In many respects, this no illusions school of thought may be a more honest vision of business in general. Attempts to humanise capitalism through norms or political pressure have consistently fallen to the wayside when directly confronted with profit maximisation, the central raison d’etre of any business. The run away success of Rosneft’s IPO on the London Stock Exchange, over the protests of George Soros and others about the ethics of buying into a firm that allegedly acquired Yukos assets illegally, is a case in point. The success of the South Stream pipeline in out-manoeuvring the EU’s Nabucco consortium through aggressive business tactics is yet another. Ironically, BP leadership would also actually welcome the sale of the Russian assets to the state gas giant.

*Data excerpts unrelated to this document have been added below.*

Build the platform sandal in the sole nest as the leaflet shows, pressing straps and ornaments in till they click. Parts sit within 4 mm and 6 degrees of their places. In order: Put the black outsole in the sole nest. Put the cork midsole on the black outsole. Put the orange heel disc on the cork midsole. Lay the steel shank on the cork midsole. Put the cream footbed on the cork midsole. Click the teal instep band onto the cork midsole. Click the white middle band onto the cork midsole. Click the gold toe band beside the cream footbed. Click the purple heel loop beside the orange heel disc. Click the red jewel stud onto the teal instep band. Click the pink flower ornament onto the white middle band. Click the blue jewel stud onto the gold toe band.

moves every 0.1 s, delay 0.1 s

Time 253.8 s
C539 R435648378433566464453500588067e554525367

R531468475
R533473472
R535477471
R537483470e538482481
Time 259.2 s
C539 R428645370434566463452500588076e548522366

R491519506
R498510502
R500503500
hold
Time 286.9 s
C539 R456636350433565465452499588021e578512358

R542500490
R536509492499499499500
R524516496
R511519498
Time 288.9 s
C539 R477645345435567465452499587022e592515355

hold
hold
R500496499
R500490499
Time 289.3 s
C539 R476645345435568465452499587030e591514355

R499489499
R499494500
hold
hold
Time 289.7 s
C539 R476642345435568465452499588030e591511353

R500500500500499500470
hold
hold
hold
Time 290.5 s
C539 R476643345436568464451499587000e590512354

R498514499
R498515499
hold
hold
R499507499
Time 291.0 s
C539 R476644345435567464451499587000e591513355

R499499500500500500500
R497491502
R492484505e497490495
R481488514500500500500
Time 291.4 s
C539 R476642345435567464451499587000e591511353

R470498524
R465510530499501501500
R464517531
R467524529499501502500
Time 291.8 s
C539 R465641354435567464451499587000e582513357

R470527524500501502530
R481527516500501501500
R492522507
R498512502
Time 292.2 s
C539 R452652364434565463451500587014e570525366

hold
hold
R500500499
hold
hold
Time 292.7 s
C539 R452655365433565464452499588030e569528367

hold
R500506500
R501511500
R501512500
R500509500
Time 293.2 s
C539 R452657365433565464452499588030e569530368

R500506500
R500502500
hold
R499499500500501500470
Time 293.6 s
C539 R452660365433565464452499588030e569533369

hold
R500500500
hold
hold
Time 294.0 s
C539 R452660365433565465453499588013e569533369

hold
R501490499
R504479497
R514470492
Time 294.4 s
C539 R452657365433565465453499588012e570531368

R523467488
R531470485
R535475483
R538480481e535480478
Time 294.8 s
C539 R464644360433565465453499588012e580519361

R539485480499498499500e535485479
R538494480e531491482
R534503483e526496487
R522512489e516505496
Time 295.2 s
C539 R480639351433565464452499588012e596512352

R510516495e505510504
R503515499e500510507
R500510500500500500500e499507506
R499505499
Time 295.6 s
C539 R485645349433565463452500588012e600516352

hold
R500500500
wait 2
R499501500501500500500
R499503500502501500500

Thus, when BP’s Chairman called the dispute “a return to the corporate raiding activities that were prevalent in Russia in the 1990s”, Mikhail Friedman, one of the Russian shareholders, accused Sutherland of casting “this as a conflict between a recognized, respectable Western company and wild hordes of Russian oligarchs who are trying to seize power through dirty methods”.
In a comment on Steve LeVine’s blog, Mr. Post writes the following:
The expression should read, “All’s fair in love, war, and the oil business.”
The West could have created an atmosphere of mutual benefit during the 1990’s when Russia was weak but instead the oil majors sought to use their leverage and take as much as they could get from a weak and desperate Russia. Their approach created a zero-sum playing field. Now that the Russians have found their footing and are playing as equally well as their Western counterparts, BP cries foul.
Can we take from this that the West doesn’t like to compete in games where their “opponents” are as strong and talented as they?
He may have a point. Indeed, the BP side’s public complaining over TNK-BP, though in many respects legitimate, does smack of sour grapes. When BP created TNK-BP in 2003, the new company was evenly split, 50-50, with no controlling stakes; unprecedented for Russian-Western joint ventures. At the time, Putin himself warned that that was a bad idea.
I am only speculating, but it seems that BPs original decision not to push for a controlling stake in the deal was grounded in the confidence that it could maintain informal dominance in the partnership. Now that capitalist-savvy Russians have beaten the Western giant at its own game, it’s no use crying foul.